The last time Rosales said she saw her was about a year and a half after the wedding, when Rios had come home after fighting with Maciel. Worried that she was falling back into her old habits, Rosales told her daughter to return home to her husband.

“I definitely wouldn’t (have sent her back) if I knew he could kill her,” Rosales said.

She later went to the orchard where they lived, and Maciel told her that Rios had run off again. He later told her that she had taken her car and went off to do laundry and never came back.

The following Mother’s Day, Rosales said there was a card on her fence post signed with Rios’ name, but she said the handwriting was not her daughter’s.

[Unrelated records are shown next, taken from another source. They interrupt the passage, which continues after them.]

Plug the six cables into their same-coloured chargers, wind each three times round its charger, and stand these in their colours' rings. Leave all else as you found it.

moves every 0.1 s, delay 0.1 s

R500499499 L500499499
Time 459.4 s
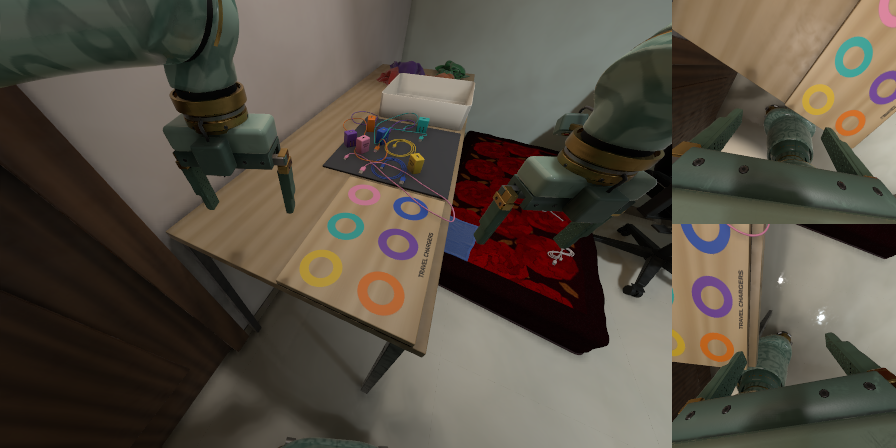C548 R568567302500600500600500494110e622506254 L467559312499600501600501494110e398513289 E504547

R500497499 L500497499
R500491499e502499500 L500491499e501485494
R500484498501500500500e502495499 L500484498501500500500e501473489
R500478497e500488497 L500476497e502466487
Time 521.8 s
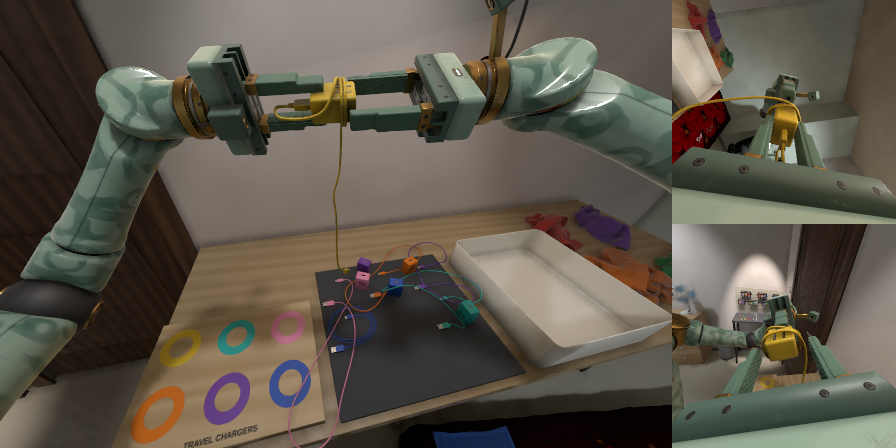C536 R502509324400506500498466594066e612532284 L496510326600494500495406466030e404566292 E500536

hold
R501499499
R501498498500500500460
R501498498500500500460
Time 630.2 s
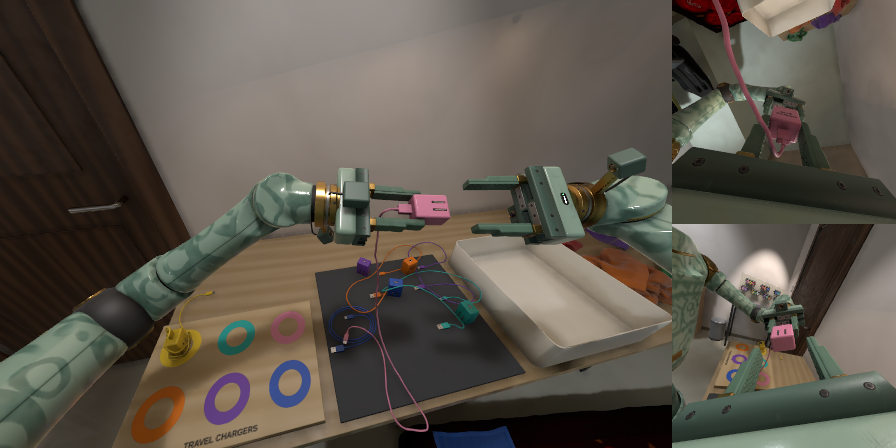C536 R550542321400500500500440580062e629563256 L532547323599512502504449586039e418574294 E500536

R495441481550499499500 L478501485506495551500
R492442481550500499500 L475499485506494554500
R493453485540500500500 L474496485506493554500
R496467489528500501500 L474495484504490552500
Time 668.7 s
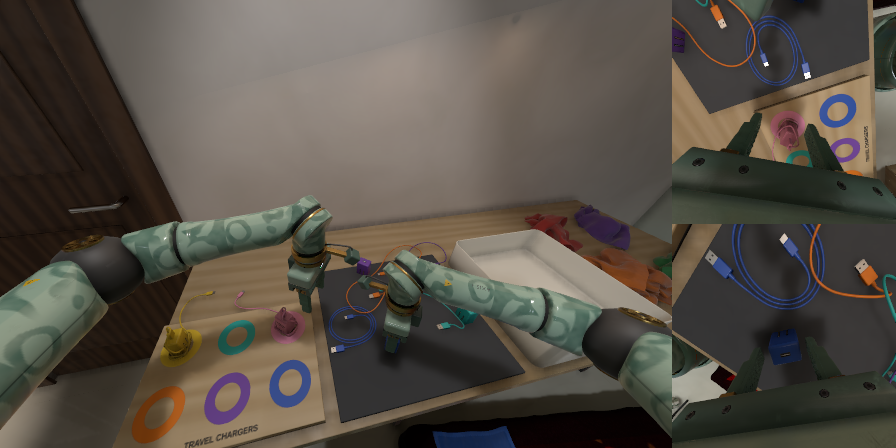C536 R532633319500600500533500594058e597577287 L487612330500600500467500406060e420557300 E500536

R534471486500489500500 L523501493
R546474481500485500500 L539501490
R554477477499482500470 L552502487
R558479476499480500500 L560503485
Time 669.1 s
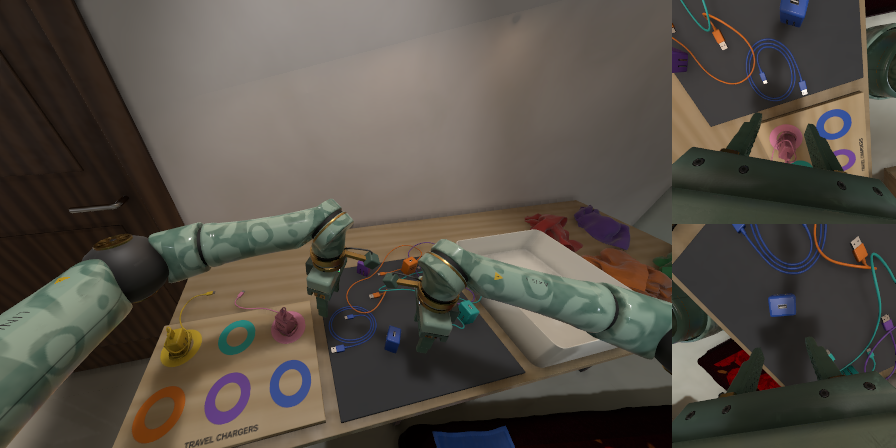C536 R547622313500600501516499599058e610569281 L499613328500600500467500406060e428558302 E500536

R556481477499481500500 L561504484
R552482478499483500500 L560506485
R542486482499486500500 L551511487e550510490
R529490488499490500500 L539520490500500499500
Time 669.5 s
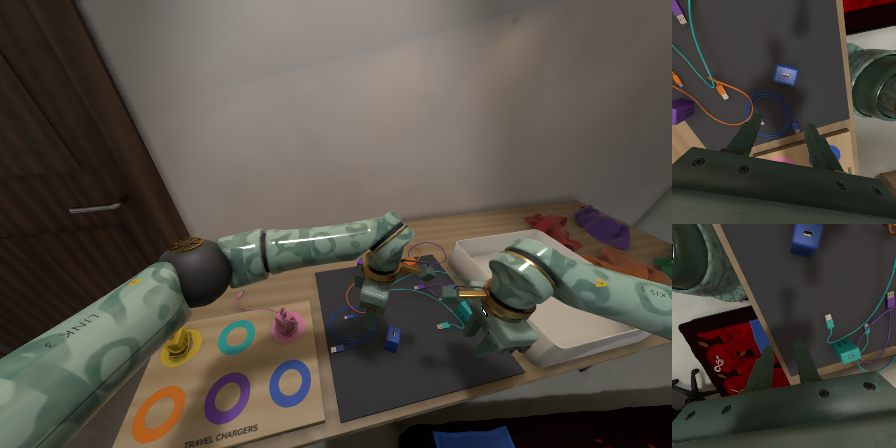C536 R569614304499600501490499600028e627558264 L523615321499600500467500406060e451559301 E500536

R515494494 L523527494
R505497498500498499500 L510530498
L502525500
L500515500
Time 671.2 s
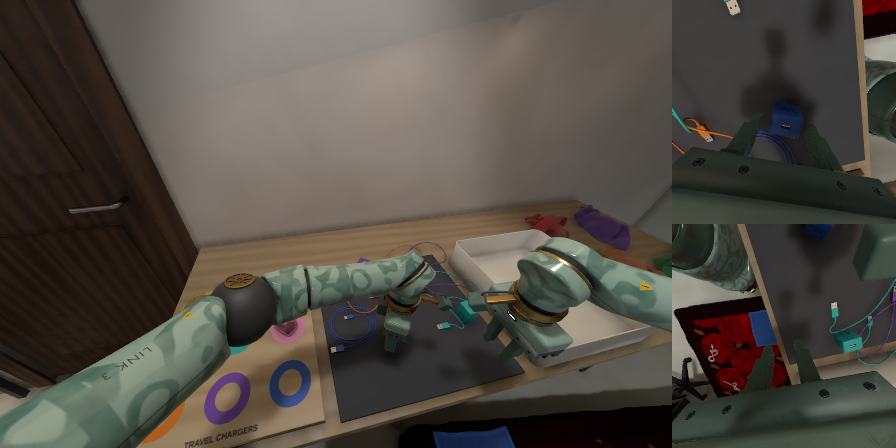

For the next three years, she and her family checked out rumors that she had been seen, whether it was the Tri-Cities, the Lower Valley or Yakima. They also moved to Wapato.

Then, while she was attending a Bible study at a Jehovah’s Witness meeting, Rosales said a woman she recognized as Maciel’s mistress came up to her and told her that Rios had been killed by Maciel and two others.

Later, acting on a tip from another witness, the family and detectives went to an orchard near Selah armed with shovels, but were denied access to the site because it was private property, Rosales said.

Rosales and her family moved out of the area in 1996.

Even though she’d been told her daughter was dead, Rosales said in the back of her mind she still expected her to show up at the front door.

Detectives believe they came as close as they could to ever arresting a suspect.

“Jose was the only one — the only one — ever mentioned,” Michael said.

Maciel’s son said he will grieve for his father’s death while understanding the pain suffered by Rios’ family as well.

“I just wish they are OK as much as I wish myself to be OK,” he said.